DENER - DENER PAMPLONA ABREU. O CHIC DE UM TEMPO REAL.

   Eu vi meus caros, eu estava lá. Quando voce olha uma foto, hoje, de 1970, talvez voce veja apenas costeletas longas, calças justas demais ou camisas com estampas exageradas. Mas por detrás de tudo isso, perceba, havia um genuíno desejo por elegância. Crianças, mesmo as de escola pública, não podiam estudar sem o uniforme. E uniforme era uma roupa que se ocupava de camisa, calça, meia e sapato; não era apenas uma camiseta com símbolo da escola. ( As meninas mais ainda, a saia tinha de ser com pregas ).
  Recordo que os empregados de meu pai, simples balconistas de bar, recém chegados do Paraná e da Paraíba, ficavam horas no vestiário antes de ir embora do trabalho. Banho, calça passada, camisa de manga comprida e uma montanha de perfume. Só então eles iam pra rua. A vaidade se exibia em roupa, hoje ela se exibe em carne e pelo. ( Nossa vaidade atual é a vaidade do corpo malhado e do cabelo em corte diferente. Uma vaidade pelada. Sem arte, a vaidade do guerreiro ou do prostituto. )
  A costureira ia em casa quatro vezes por mês. As roupas da minha mãe, mesmo as compradas feitas ( pret a porter ), era ajustadas por uma profissional. E tudo tinha forro. Engraçado, a arte do forro é uma arte perdida. O forro era o luxo que ninguém via, apenas sentia na pele. Neste mundo todo pra fora, exposto, morreu o forro. Mas vamos ao Dener...

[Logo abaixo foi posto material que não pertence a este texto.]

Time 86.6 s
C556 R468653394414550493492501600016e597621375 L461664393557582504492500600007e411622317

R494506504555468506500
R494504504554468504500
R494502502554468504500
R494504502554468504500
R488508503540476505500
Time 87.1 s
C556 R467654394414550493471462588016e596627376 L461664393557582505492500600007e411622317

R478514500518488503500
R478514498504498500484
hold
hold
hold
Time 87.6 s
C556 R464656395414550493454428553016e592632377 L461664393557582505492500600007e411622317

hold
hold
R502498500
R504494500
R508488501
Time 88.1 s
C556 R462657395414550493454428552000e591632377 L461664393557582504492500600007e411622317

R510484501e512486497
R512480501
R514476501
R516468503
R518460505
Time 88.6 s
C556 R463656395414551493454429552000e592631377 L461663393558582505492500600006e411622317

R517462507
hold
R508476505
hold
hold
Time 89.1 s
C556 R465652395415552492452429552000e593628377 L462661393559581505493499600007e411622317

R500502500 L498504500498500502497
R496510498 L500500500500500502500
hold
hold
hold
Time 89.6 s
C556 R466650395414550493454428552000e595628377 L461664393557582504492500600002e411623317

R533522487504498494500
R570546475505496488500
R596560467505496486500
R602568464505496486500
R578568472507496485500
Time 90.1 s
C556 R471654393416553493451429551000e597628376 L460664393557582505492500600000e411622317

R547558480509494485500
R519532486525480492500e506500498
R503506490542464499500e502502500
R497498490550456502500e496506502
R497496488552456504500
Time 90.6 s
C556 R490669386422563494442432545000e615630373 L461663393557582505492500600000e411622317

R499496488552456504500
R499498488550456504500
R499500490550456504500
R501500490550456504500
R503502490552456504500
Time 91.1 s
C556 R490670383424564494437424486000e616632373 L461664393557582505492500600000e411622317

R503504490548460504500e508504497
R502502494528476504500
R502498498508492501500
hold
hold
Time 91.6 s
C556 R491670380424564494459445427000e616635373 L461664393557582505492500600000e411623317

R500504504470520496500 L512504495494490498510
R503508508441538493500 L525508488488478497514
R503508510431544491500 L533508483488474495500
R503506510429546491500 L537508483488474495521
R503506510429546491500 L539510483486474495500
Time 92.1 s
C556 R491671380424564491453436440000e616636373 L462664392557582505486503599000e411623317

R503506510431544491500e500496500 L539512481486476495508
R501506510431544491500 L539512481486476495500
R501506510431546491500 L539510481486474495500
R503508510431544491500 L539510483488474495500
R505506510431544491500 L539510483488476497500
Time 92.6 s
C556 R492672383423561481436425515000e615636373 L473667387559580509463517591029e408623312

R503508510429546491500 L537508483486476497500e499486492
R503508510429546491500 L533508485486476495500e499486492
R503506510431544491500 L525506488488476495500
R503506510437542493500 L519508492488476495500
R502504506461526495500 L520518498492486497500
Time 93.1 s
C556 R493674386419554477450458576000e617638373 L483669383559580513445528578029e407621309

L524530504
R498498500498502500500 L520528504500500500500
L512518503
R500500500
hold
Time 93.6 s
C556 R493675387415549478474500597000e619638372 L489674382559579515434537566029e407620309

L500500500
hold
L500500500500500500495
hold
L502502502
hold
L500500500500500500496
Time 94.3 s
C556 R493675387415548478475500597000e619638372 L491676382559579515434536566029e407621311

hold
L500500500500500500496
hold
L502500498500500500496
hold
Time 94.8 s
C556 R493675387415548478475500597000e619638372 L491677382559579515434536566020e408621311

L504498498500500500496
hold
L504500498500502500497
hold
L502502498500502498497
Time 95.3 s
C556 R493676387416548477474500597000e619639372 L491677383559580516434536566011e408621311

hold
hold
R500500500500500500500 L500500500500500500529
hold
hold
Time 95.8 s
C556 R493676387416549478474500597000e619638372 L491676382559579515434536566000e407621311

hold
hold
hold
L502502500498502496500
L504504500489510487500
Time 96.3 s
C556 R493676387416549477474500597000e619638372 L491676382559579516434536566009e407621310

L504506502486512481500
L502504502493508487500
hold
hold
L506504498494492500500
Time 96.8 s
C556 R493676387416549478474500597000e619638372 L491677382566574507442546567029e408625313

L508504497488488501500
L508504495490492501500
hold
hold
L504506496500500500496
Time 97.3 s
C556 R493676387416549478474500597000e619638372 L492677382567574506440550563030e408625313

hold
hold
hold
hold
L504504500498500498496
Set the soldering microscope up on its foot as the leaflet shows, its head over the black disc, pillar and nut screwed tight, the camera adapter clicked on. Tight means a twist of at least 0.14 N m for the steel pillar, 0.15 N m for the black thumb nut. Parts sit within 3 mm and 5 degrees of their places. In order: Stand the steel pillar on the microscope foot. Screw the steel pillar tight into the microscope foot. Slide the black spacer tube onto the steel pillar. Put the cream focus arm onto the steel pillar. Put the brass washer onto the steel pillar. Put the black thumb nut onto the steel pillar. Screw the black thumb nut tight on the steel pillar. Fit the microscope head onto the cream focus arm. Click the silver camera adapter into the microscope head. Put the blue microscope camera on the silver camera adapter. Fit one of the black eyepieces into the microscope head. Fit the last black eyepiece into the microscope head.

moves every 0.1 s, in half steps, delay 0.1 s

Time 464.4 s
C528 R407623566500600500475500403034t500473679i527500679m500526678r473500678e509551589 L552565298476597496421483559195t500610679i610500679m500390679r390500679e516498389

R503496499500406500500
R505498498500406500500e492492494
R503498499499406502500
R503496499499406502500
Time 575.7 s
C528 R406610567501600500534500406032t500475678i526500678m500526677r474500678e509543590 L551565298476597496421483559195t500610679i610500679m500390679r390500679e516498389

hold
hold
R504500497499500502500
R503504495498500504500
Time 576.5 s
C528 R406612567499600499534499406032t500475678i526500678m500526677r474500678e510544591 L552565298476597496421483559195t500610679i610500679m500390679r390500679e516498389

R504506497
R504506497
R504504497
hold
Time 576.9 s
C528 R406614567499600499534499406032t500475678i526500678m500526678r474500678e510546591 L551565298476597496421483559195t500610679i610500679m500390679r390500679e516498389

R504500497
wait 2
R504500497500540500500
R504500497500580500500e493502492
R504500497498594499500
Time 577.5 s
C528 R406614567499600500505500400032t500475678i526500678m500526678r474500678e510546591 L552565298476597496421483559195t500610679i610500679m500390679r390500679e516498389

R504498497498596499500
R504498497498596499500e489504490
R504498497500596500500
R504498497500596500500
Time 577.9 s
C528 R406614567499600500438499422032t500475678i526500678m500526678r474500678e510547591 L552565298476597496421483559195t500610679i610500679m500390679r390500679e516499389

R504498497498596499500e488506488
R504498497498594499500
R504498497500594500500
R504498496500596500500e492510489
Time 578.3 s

  Antes de Dener gente muito rica comprava tudo na Europa. Com Dener eles passaram a comprar Dener. Nascido rico, no Pará, Dener vendeu sua moda vendendo sua frescura. Ele mesmo fala isso. Seu jeito fresco de ser vendeu a ideia de moda ultra chique no Brasil. E como ele era fresco!!! Coisa que ele não fala, o livro foi escrito em 1972, minha edição é a da Cosac de 2005, é que ele foi o primeiro gay brasileiro querido por donas de casa e crianças. Graças a Flavio Cavalcanti, que tinha um programa de TV, na Tupi, domingo a noite, audiência gigante, Dener era jurado, e lá ele se tornou mega estrela. Fãs esperando na rua, no aeroporto. Eu era criança e lembro. Muito antes de Ney Matogrosso, Dener foi o primeiro gay a entrar nos lares tupis. Eu o via e não sabia o que achar. Aquele moço tão frágil, magro demais, tão romanticamente vestido, sedas e lenços, babados, tão vaidoso, tão ferino, e bonito, sim bonito. Mas eu sabia que havia algo de secreto nele, Criança sabe. E fica encafifada.
  O ateliê de Dener era na Paulista. Uma esquina onde depois foi um McDonalds. Quem tem menos de 50 anos não sabe o que foi o chique paulista. No Mackenzie ainda peguei o fim desse tempo. Gente que nunca havia pego um ônibus. Que não sabia entrar em um banco. Que jamais havia pago uma conta. Sim porque a principal característica do chique é viver no mundo da Lua. São distraídos, pouco práticos, o tipo que não percebe um incêndio no vizinho. O tipo que não sabe apertar botão de elevador. Os outros fazem tudo por ele. Meu amigo Leandro Cunha Bastos, minha amiga Claudia Lindolfo Daher, amigos do Mackenzie, nunca pensaram nem em aprender a dirigir. O chauffeur os conduzia. E como todo chique, não tinham nome, tinham nomes e um apelido gracinha: Lelê e Clau.
   Dener diz que a utilidade do chique é ensinar as classes pobres o que significa ser civilizado. Exemplo. Acredito que sim. Essa é a única utilidade da realeza inglesa desde 1688. Hoje nossos modelos são algum cantor sertanejo e alguma cantora da Bahia. Em 1970 os modelos não eram os Mayrinck ou os Campos, mas Pelé e Roberto Carlos, os modelos de então, pegavam como moldes esses chiques de verdade e os passavam para nós, simples aspirantes. Veja uma foto de Pelé em 1967 ou de RC em 1968. Há informação naquele visual. À partir de 1978 a coisa se degringola.
  Último toque: não leia este livro se voce tem menos de 40 anos. Dener elogia o regime militar. Se voce não tem alguma lembrança da época não vai aceitar isso. De jeito nenhum.